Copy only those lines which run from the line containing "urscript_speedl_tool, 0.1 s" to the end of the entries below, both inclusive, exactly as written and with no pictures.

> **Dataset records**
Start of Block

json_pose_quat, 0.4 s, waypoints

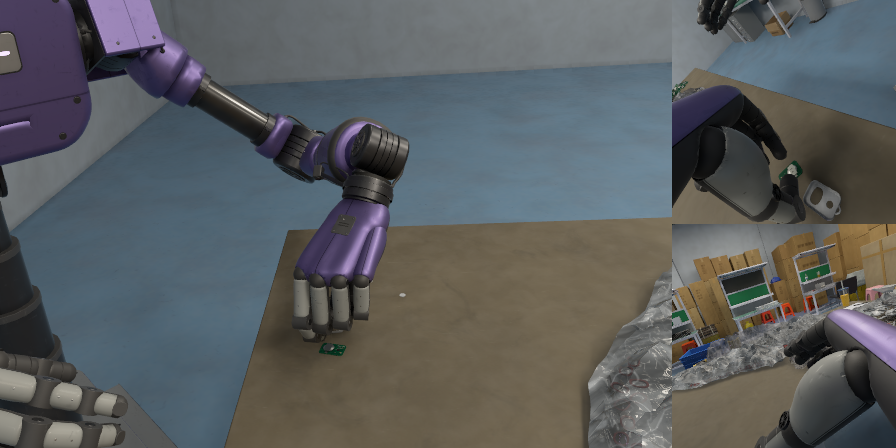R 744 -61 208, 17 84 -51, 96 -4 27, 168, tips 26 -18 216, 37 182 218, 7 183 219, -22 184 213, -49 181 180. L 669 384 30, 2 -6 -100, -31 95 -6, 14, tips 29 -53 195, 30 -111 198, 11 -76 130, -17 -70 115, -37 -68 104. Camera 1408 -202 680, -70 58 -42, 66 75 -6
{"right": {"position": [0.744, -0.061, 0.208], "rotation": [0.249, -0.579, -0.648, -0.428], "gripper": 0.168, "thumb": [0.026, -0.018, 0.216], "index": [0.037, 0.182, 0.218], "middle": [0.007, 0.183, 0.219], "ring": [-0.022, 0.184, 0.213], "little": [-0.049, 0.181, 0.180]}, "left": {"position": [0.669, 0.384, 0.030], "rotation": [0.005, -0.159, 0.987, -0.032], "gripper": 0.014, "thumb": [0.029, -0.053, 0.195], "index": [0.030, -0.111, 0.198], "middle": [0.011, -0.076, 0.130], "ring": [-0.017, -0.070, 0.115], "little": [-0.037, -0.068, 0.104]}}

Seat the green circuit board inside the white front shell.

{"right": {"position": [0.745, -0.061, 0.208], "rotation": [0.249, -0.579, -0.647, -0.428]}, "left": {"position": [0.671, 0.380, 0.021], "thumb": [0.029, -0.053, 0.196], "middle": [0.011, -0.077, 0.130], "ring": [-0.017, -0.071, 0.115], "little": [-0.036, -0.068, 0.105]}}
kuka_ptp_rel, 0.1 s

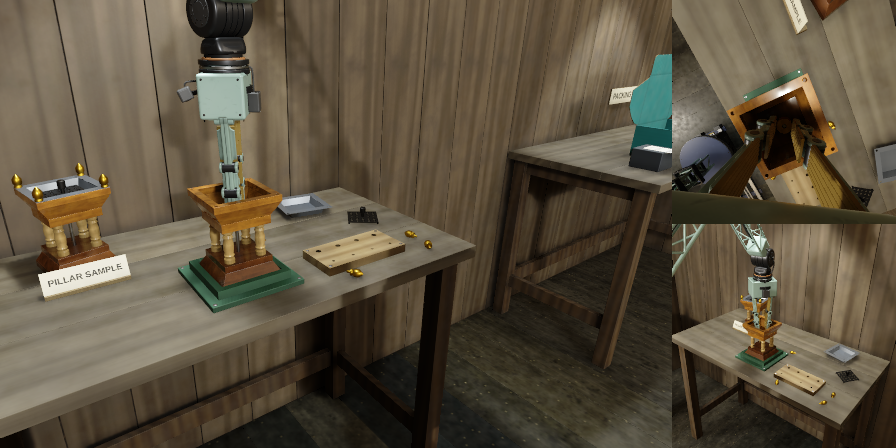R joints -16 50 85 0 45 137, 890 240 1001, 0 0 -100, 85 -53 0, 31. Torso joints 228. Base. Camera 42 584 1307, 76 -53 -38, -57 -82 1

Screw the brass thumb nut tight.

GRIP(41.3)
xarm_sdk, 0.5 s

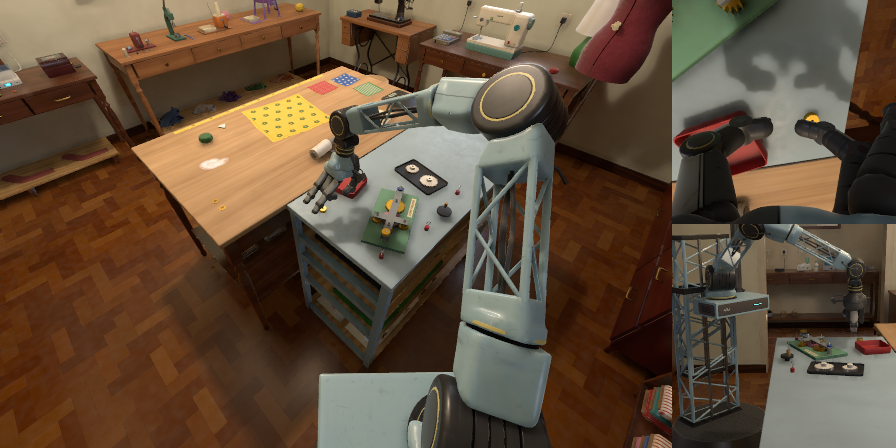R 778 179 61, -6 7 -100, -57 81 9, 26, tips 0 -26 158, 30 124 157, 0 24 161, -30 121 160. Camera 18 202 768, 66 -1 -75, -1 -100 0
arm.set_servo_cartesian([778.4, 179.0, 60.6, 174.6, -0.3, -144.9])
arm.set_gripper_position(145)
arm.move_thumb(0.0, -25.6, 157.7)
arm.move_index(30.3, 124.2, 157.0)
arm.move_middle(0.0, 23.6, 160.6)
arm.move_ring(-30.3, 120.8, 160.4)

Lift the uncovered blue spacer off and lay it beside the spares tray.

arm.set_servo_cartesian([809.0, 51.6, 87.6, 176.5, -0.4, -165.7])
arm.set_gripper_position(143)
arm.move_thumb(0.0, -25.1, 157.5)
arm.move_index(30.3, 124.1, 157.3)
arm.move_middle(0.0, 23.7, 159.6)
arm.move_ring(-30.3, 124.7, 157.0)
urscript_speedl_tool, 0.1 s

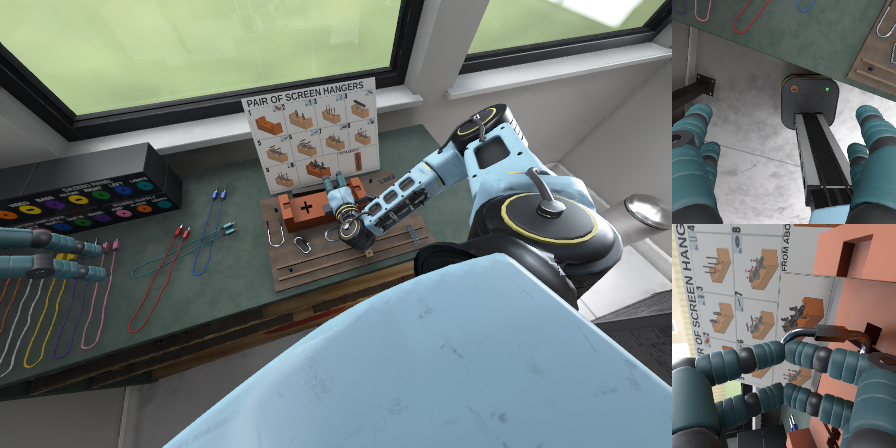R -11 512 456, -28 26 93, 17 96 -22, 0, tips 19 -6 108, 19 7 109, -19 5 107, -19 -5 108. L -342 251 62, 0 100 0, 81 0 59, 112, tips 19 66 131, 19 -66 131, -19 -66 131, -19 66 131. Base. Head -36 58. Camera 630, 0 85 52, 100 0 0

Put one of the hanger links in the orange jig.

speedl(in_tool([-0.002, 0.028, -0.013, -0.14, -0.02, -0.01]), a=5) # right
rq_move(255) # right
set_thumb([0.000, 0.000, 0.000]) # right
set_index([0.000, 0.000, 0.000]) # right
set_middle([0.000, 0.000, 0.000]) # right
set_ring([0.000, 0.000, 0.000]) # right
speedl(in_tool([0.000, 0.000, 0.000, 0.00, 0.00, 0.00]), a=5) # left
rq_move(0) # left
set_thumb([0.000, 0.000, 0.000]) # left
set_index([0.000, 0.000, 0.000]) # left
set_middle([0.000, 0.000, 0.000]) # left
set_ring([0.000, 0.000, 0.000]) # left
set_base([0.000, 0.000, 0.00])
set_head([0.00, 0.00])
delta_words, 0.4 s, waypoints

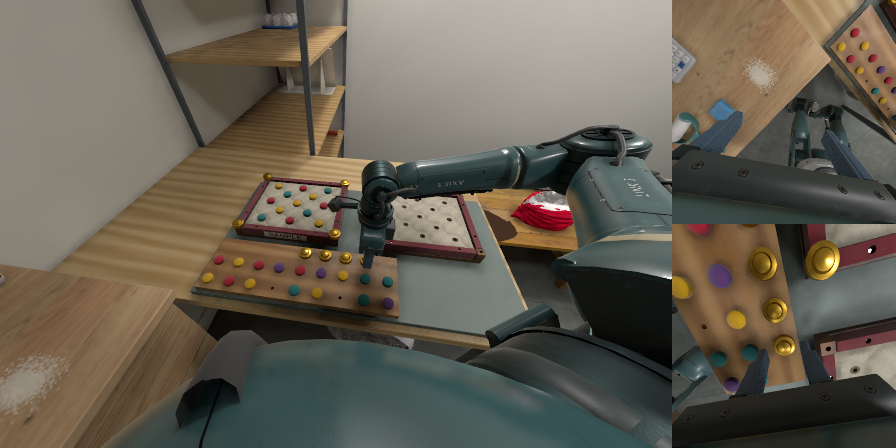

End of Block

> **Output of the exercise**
urscript_speedl_tool, 0.1 s

R -11 512 456, -28 26 93, 17 96 -22, 0, tips 19 -6 108, 19 7 109, -19 5 107, -19 -5 108. L -342 251 62, 0 100 0, 81 0 59, 112, tips 19 66 131, 19 -66 131, -19 -66 131, -19 66 131. Base. Head -36 58. Camera 630, 0 85 52, 100 0 0

Put one of the hanger links in the orange jig.

speedl(in_tool([-0.002, 0.028, -0.013, -0.14, -0.02, -0.01]), a=5) # right
rq_move(255) # right
set_thumb([0.000, 0.000, 0.000]) # right
set_index([0.000, 0.000, 0.000]) # right
set_middle([0.000, 0.000, 0.000]) # right
set_ring([0.000, 0.000, 0.000]) # right
speedl(in_tool([0.000, 0.000, 0.000, 0.00, 0.00, 0.00]), a=5) # left
rq_move(0) # left
set_thumb([0.000, 0.000, 0.000]) # left
set_index([0.000, 0.000, 0.000]) # left
set_middle([0.000, 0.000, 0.000]) # left
set_ring([0.000, 0.000, 0.000]) # left
set_base([0.000, 0.000, 0.00])
set_head([0.00, 0.00])
delta_words, 0.4 s, waypoints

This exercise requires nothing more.